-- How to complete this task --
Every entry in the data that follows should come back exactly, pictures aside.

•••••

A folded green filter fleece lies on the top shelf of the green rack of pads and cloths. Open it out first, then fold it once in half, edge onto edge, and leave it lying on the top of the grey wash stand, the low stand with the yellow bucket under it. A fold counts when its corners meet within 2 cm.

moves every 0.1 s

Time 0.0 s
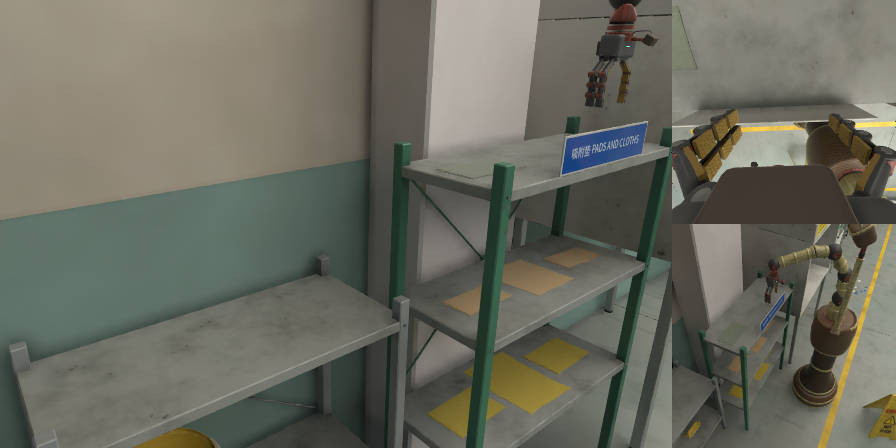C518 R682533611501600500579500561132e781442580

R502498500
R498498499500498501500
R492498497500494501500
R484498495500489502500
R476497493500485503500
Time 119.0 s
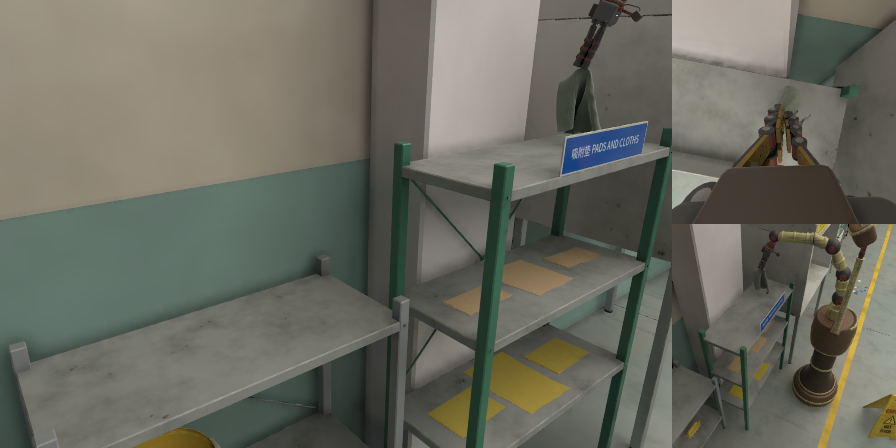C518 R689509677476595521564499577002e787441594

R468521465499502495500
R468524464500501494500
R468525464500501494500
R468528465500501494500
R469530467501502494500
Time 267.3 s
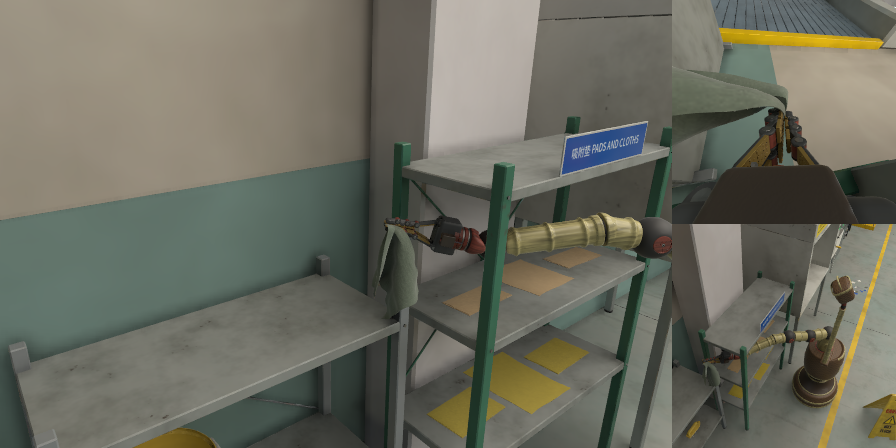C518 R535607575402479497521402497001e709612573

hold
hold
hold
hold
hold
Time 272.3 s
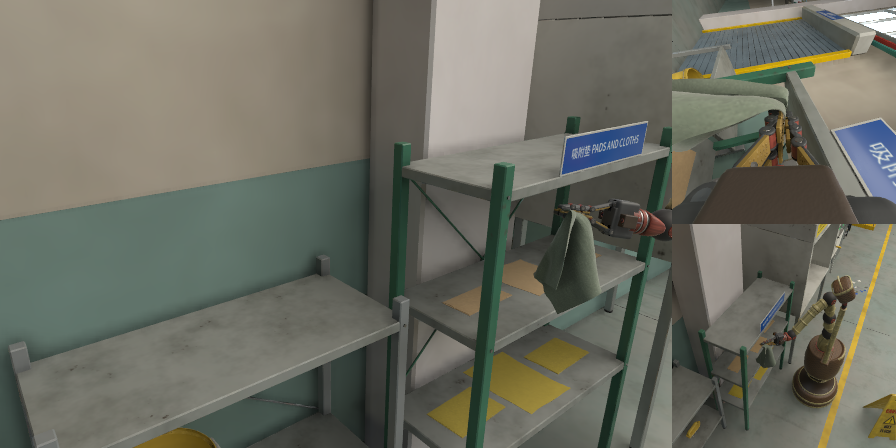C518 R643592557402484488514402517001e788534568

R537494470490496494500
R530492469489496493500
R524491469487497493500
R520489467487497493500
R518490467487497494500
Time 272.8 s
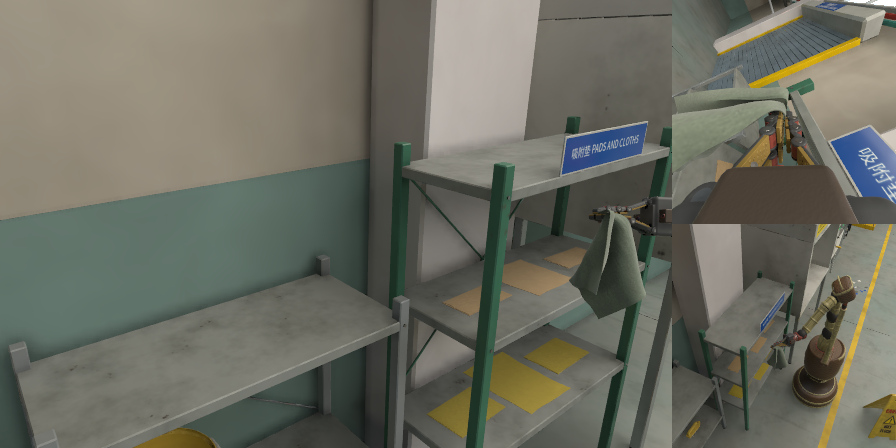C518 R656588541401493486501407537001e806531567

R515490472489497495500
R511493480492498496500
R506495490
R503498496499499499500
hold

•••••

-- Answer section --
A folded green filter fleece lies on the top shelf of the green rack of pads and cloths. Open it out first, then fold it once in half, edge onto edge, and leave it lying on the top of the grey wash stand, the low stand with the yellow bucket under it. A fold counts when its corners meet within 2 cm.

moves every 0.1 s

Time 0.0 s
C518 R682533611501600500579500561132e781442580

R502498500
R498498499500498501500
R492498497500494501500
R484498495500489502500
R476497493500485503500
Time 119.0 s
C518 R689509677476595521564499577002e787441594

R468521465499502495500
R468524464500501494500
R468525464500501494500
R468528465500501494500
R469530467501502494500
Time 267.3 s
C518 R535607575402479497521402497001e709612573

hold
hold
hold
hold
hold
Time 272.3 s
C518 R643592557402484488514402517001e788534568

R537494470490496494500
R530492469489496493500
R524491469487497493500
R520489467487497493500
R518490467487497494500
Time 272.8 s
C518 R656588541401493486501407537001e806531567

R515490472489497495500
R511493480492498496500
R506495490
R503498496499499499500
hold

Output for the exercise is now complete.